The mistake is treating this phase as a failure. You meet someone at a run club and grab coffee, and then you don't see them for two months, so you feel like you messed up. You don't. That's just what it looks like in the middle. The friendships that survive past the bridge phase are the ones where repeated exposure actually translates to genuine mutual interest. Those are the ones worth protecting.
Accept bridge friendships for what they are: the necessary infrastructure for building a real social life. Don't cling to them. Don't force them. Just show up, be present, and trust that the ones worth keeping will keep showing up too.
The Truth Nobody Tells You
Making friends in a new city takes longer than you think it should, and that's normal.

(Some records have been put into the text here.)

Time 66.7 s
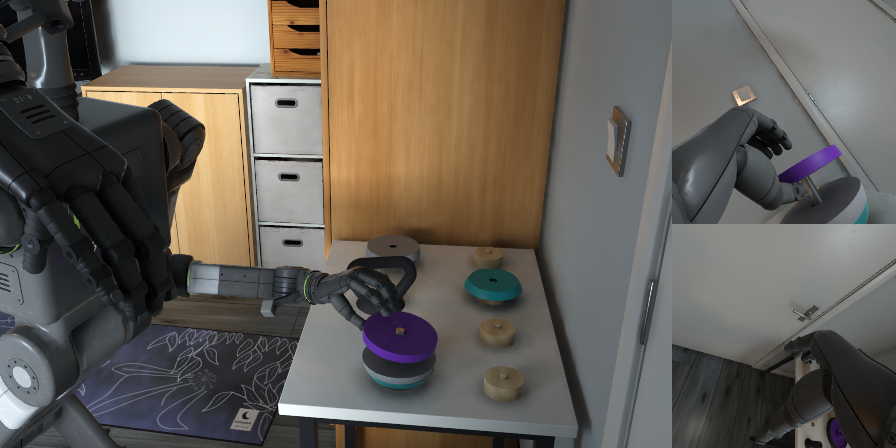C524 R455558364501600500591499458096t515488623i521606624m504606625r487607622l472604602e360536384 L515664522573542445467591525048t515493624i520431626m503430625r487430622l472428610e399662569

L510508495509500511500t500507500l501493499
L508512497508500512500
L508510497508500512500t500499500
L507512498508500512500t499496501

There will be weekends where you scroll through your phone and realize there's nobody to text. There will be Friday nights where you eat takeout alone and wonder if moving was a mistake. There will be moments where you feel invisible in a city of millions.
I want to be honest about this because I think the internet is full of cheerful “10 tips to make friends!” articles that gloss over how genuinely difficult and lonely the process can be. It's hard. It takes time. And there's no shortcut that eliminates the awkward, uncomfortable phase of being new.

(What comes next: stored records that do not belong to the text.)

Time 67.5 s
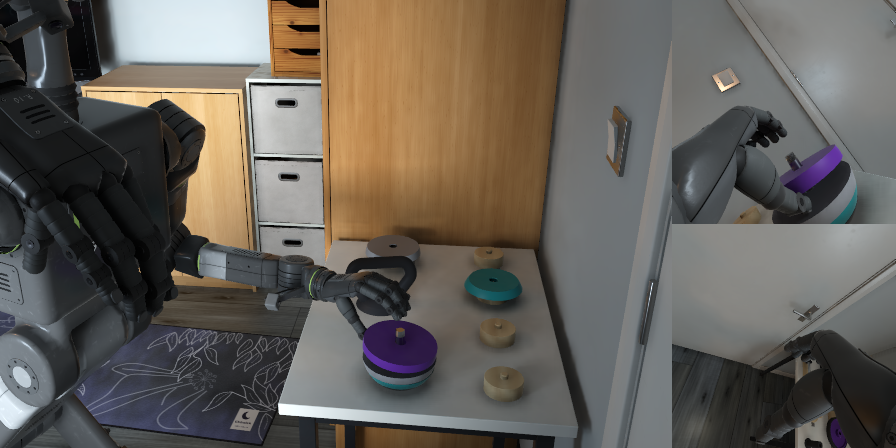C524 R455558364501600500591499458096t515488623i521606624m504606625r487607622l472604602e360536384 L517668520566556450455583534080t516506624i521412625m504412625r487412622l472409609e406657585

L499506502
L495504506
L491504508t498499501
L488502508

But I also want to tell you this: it gets better. Every single time I've moved, there was a moment, usually about four or five months in, where I looked around and realized I had people. Not a huge crew, but people I could call. People who knew my name and were genuinely happy to see me. And that feeling, after months of building from nothing, was one of the most rewarding things I've ever experienced.
The friendships you build as an adult, in a new city, from scratch: those friendships are earned. And because they're earned, they mean something.
Start Somewhere
If you're reading this from a new apartment in a new city, feeling that particular brand of lonely that comes from being surrounded by strangers, I see you. I've been there. More than once.
You don't need to do everything at once. Pick one strategy from this list and start this week. Find one recurring event. Say yes to one invitation you'd normally decline. Follow up with one person you enjoyed talking to.
If you're looking for a place to start, browse events on Escape. I built it for people exactly like you, because I was exactly like you. And if you find an event that looks interesting, go. Even if you go alone. Especially if you go alone.
The only way to make friends in a new city is to show up. Everything else follows from that.